Special Office Hours/Review: Fox will hold special "final exam preparation" office hours on Wednesay Dec 17 from 3-4pm. I will also have regular office hours that day from 1:30-2:30pm.

Outline of the Final Exam:
1. Question 1: Basic abstract linear algebra (Book sections: Lectures 1-5)
• Basic ideas about linear systems and eigenvalue problems
• Basic ideas about eigenvalue problems
• Existence and properties of the SVD
2. Question 2: QR Decomposition and Least Squares Problems (Book sections: Lectures 6-11)
• Projections, QR Decomposition, Gram-Schmidt
• Householder Reflections, and Least-Squares Problems
• Storage and computational complexity of algorithms
3. Question 3: Gaussian Elimination and LU Factorization (Book sections: Lectures 20-23)
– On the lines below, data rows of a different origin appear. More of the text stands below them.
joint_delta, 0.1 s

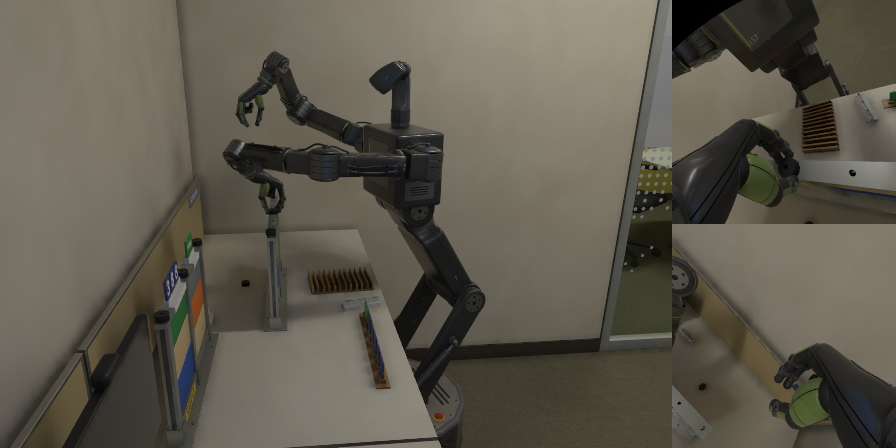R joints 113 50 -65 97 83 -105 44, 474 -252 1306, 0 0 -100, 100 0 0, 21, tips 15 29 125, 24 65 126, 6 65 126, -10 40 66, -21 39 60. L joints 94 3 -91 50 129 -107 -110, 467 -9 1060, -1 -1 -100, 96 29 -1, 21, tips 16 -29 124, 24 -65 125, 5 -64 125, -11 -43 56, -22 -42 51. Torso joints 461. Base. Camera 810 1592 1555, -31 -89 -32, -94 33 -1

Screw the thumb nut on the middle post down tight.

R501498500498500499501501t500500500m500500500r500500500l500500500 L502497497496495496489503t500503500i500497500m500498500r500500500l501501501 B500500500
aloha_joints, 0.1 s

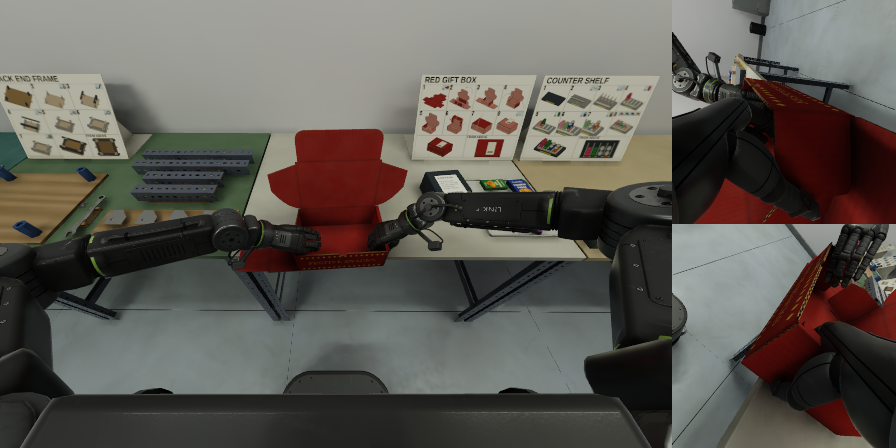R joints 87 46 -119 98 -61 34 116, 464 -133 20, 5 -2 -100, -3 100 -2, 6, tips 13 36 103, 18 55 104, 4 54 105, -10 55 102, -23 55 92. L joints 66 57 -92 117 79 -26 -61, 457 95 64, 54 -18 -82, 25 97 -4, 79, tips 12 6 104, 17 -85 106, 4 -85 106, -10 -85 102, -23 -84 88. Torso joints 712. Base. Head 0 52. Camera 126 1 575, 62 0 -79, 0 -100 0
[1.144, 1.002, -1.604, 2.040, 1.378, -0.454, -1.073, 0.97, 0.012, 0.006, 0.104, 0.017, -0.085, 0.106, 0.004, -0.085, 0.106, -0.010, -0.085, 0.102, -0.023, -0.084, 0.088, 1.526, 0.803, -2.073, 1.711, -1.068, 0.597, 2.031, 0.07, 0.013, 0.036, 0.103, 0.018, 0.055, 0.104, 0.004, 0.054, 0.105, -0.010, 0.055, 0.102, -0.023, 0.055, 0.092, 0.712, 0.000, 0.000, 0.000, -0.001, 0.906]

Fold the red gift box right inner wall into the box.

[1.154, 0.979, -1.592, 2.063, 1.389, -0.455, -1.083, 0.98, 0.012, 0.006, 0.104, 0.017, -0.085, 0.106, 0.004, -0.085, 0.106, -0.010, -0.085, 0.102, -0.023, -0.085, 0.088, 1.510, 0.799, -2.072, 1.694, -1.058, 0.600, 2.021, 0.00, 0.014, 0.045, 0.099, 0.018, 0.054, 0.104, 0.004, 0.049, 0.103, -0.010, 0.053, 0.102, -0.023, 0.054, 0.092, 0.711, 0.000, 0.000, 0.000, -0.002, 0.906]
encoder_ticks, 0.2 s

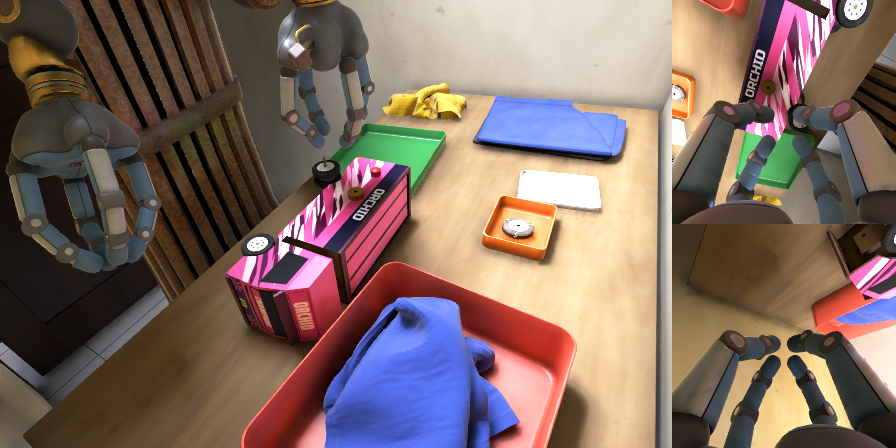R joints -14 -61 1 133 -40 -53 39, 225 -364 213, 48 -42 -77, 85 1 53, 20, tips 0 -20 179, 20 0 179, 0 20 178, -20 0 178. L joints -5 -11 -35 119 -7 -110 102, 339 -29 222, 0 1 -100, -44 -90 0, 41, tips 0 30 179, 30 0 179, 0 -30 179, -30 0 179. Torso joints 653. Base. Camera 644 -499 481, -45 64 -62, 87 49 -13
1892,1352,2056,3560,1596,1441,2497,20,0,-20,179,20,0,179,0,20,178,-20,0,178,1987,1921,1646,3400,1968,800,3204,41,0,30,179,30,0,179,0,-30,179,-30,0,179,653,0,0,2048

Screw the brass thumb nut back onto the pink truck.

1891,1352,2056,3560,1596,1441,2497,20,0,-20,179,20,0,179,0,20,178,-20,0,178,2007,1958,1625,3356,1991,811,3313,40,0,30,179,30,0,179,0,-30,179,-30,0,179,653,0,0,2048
• Gaussian Elimination, Gauss Transforms,
• LU Factorization, forward/backward subsitition
• Storage and computational complexity of algorithms
4. Question 4: Conditioning and Stability (Book sections: Lectures 12,14,16-19)
• Condition of a problem, condition number of a matrix
• Condition of matrix multiplication, system of equations
• Stability of a problem, stability of an algorithm
• Backward stable algorithm, backward error analysis
• Stability of algorithms: GE/LU, backsubstition, QR, LS
5. Question 5: Eigenvalue Problems (Book sections: Lectures 24-29)
• Similarity, orthogonal and unitary transformations
• Existence of Schur Decomposition
• Existence of spectral decomposition
• Two-stage QR algorithm for diagionalizing a matrix
• Stage 1: QR-based reduction to upper-Hessenberg form
• Stage 2: QR iteration
• Raleigh quotient, power, and inverse power iterations
• Storage and computational complexity of algorithms
• Stability of algorithms: QR (phases 1 and 2)
6. Question 6: Iterative Methods for Linear Systems (Book sections: Posted notes from Holst textbook)
• Derivation of the Basic Linear Method (BLM)
• Convergence and complexity properties of the BLM
• Storage and computational complexity of algorithms
• Properties of A-self-adjoint operators, preconditioners
• Derivation of CG as sequential orthogonal projection
• Convergence and complexity properties of CG